Keep in mind that condoms aren’t effective when they’re kept stored in your purse or pocket and you should use them each when you are having a sex. (Condoms are readily available – and at no cost! Condoms are free in Health Services and many other places on campus Don’t let the accessibility be the sole reason for not utilizing one).
8. Condense on breathing
When someone is upset or stressed, their breathing is often sluggish and sluggish. When you pay attention to the breath, the muscles loosen and blood pressure is reduced (it’s important to focus on this even if you’re not enjoying yourself). Are you interested in learning more? the Algonquin’s Ottawa campus has Mindfulness Meditation drop-in sessions which take place on Wednesdays.
There are also Clear Mind Meditation sessions that occur several times per week. Visit this Student Support Services event calendar for specific dates and times. You can also click here to find six breathing exercises that you can begin today to help relax you in only 10 or fewer minutes.
9. Lifestyle choices
These are the most basic that are important to remember wash your hands frequently and try not to touch your nose, eyes, and mouth after you’ve touched objects shared by others (think shopping carts or door handles). Eliminate or stop smoking (visit this site to learn more about Leave the Pack Behind website for more information, or contact Health Services about programs available at Algonquin).
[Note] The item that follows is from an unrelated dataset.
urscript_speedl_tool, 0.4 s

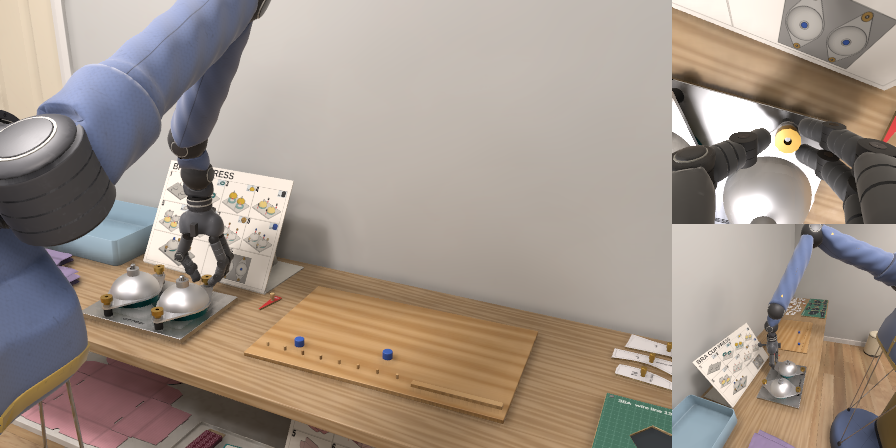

Make sure you practice harm reduction when you consumption of substances – it can be as easy as drinking a glass of water when having a party, or mixing different substances. Visit the Umbrella Project for more info on harm reduction. Don’t search for your symptoms. Instead, talk with a nurse or a doctor at Health Services about how you’re experiencing and allow them to assist you.
10. Day to do good for yourself
Find out your favorite effects that make you feel happy, and schedule this activity into your day as you would for every other scheduled appointment. It could include taking your dog for a walk, playing on a team of sports or even knitting a scarf – you can think of it. Make sure you appreciate the little effects like the great catch you made in the game and the air fresh that fills your lungs while you go for a stroll. There’s a famous quote: “Enjoy the little effects in life, because one day you’ll look back and realize they were the big effects.”